第12話 ローズマリー=エイミ




「ローズマリー=エイミ! 何しに来たの!」


 1番の受付窓口を担当していたジェーンが、彼女の姿を認めるなり、立ち上がって大声で叫んだ。


 ローズマリー=エイミは、この冒険者街で娼館兼酒場『黄金の夜明け亭』を経営するオーナーだ。『黄金の夜明け亭』はかなり敷居が高く、冒険者は中クラス以上銅級、銀級、金級でないとお断りされる。ファーテス市街地からも高級市民などがお忍びでやってくる。

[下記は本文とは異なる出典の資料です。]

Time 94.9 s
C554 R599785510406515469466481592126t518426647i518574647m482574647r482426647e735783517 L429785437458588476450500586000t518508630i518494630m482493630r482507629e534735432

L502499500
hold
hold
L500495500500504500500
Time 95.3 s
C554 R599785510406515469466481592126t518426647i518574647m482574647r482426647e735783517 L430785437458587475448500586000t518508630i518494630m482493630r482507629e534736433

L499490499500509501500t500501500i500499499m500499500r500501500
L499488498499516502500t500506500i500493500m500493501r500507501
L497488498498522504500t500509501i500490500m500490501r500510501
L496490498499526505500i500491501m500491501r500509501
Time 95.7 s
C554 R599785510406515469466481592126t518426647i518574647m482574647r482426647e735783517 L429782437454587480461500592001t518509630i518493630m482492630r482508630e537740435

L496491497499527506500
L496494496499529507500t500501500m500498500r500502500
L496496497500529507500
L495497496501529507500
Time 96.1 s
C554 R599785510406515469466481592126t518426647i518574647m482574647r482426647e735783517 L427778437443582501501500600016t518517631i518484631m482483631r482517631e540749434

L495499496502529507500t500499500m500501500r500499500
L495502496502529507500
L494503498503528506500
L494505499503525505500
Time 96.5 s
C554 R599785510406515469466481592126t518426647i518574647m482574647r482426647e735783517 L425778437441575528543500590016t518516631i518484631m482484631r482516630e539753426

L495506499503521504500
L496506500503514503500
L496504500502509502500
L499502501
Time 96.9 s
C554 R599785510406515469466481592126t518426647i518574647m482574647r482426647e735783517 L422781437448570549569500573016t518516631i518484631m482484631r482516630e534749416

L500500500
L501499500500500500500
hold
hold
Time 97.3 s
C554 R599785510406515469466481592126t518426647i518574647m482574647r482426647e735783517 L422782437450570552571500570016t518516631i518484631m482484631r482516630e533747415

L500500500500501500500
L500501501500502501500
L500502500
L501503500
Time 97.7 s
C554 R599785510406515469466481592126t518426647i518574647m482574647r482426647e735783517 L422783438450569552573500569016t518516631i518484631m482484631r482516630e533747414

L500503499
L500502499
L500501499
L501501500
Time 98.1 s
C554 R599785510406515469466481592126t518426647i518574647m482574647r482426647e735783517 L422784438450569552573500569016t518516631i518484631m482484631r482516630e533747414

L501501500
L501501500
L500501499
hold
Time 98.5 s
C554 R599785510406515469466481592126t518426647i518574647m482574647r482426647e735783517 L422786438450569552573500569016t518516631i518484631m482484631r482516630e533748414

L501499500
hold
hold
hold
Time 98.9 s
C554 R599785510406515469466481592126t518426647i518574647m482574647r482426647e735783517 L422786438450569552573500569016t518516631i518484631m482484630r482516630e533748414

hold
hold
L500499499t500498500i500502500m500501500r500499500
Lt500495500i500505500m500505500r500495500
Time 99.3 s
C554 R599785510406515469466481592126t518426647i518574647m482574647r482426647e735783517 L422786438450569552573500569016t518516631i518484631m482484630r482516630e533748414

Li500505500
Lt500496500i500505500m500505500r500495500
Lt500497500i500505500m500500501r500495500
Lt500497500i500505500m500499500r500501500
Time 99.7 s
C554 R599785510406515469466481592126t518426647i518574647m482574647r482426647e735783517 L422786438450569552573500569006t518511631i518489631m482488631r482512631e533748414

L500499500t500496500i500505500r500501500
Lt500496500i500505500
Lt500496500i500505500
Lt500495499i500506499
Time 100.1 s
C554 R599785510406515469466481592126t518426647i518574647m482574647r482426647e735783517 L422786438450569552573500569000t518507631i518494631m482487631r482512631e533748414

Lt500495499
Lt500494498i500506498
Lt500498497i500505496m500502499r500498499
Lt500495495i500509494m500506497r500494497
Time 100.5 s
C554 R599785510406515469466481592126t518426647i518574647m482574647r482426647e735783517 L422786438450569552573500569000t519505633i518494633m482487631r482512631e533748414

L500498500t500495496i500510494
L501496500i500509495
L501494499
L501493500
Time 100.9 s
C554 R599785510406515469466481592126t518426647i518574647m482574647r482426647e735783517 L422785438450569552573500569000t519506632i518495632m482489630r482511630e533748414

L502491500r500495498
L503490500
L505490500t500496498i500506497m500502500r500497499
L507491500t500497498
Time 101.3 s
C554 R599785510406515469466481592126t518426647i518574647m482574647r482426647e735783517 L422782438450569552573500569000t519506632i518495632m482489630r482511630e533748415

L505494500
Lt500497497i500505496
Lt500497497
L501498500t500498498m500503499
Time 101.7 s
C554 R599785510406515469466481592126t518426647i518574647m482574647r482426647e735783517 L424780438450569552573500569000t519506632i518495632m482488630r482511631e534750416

 俺も営業する上での情報収集のためにたまに足を運ぶ。

 ただ、オーナーのローズマリー=エイミは『黄金の夜明け亭』でも滅多に姿を現すことは無く、俺も数回たまたま顔を合わせたことがある程度だ。

 噂では彼女も転移者らしいが、コッチの世界での便宜のために洗礼名パプティスマルネームを名乗っているのだとか。


 真っ直ぐ俺の担当する受付に歩いてくるピンクのチャイナドレスを着たローズマリー=エイミはジェーンの叫びを一切気にすることなく俺の担当する受付前まで来ると「魔石を持ってきたのぉ。引き取って下さるぅ?」と優雅にほほ笑みながら俺に伝える。


「待ちなさいよ、自分のお高く止まった店で忙しいんでしょ、ローズマリー=エイミ! 帰んなさいよ!」


 ジェーンが受付から出てフロアに回り、ローズマリー=エイミのすぐ横で食って掛かる。

 ローズマリー=エイミはそんなジェーンの対応にもどこ吹く風だ。


「あらあ、私も一応冒険者の端くれなんだけどぉ? 冒険者が魔石を持って冒険者ギルドに赴くのって、そんなにおかしなことかしらぁ?」


「普段は『黄金の夜明け亭』に引きこもって緊急要請も受けようとしないアンタが良く言うわね! だいたい魔石なんて何処で手に入れてきたのよ!」


「どこって、洞穴ダンジョンに決まってるでしょぉ」


「アンタいつ洞穴攻略ダンジョンアタックの依頼受けにギルドに来たって言うのよ! オーダーリーダー受付魔道具には全く登録されてないんだけど!」


「あらぁ、変ねぇ。確かに受けてるはずなんだけどぉ」

 そう言ってローズマリー=エイミはチャイナドレスの胸元から一枚の茶色い紙を取り出し、ジェーンの方向を向かずに紙だけジェーンに差し出した。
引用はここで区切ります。